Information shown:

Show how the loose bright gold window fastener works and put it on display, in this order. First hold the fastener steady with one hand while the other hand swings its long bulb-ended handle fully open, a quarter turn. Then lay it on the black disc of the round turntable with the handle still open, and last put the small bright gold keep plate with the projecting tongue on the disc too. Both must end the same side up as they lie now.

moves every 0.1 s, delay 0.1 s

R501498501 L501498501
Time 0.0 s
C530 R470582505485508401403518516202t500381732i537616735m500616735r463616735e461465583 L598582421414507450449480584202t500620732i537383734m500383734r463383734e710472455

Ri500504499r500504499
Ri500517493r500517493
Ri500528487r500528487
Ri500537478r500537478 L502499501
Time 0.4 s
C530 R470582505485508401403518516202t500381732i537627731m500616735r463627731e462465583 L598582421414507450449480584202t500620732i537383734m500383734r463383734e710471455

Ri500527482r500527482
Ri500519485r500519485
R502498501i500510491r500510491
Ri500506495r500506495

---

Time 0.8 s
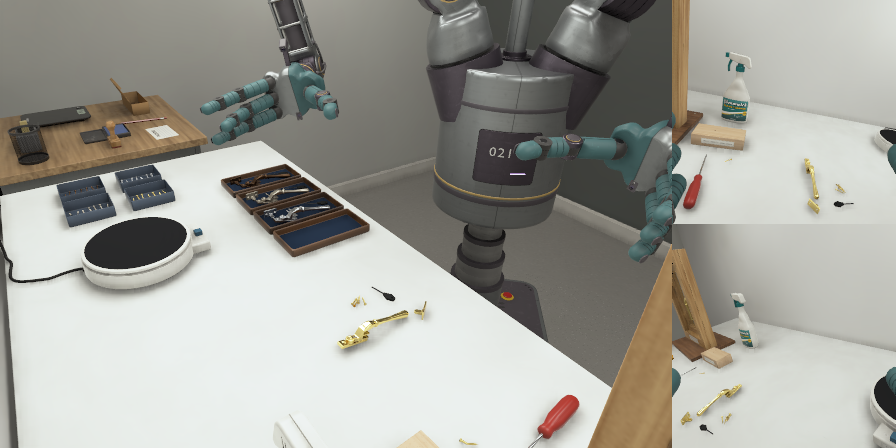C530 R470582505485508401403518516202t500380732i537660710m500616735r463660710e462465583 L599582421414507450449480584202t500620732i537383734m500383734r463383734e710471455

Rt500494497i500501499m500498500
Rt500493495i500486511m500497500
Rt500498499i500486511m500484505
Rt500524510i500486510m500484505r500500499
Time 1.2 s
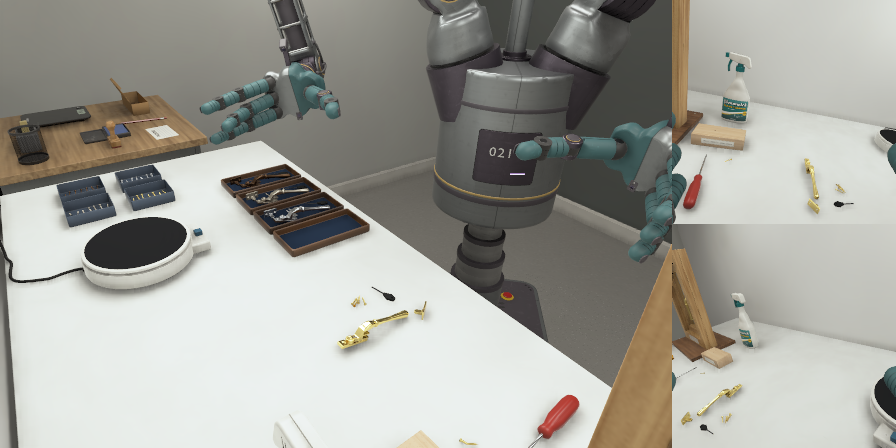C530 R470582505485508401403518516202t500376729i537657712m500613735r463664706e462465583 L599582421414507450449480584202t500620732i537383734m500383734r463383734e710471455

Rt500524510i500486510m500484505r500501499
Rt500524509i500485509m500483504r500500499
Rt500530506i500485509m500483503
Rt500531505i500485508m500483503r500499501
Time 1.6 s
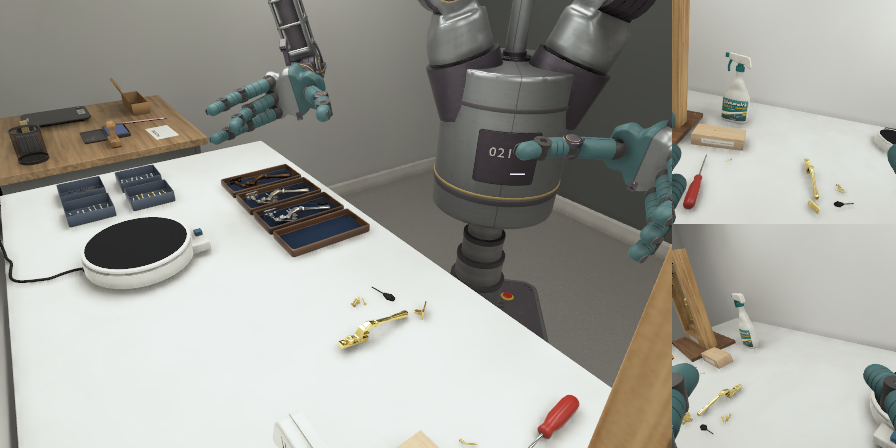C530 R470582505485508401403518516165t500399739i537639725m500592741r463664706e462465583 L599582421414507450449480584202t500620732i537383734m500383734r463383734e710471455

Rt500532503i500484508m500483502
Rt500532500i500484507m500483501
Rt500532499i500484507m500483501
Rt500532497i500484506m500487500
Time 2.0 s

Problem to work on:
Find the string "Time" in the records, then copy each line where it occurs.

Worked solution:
Time 0.0 s
Time 0.4 s
Time 0.8 s
Time 1.2 s
Time 1.6 s
Time 2.0 s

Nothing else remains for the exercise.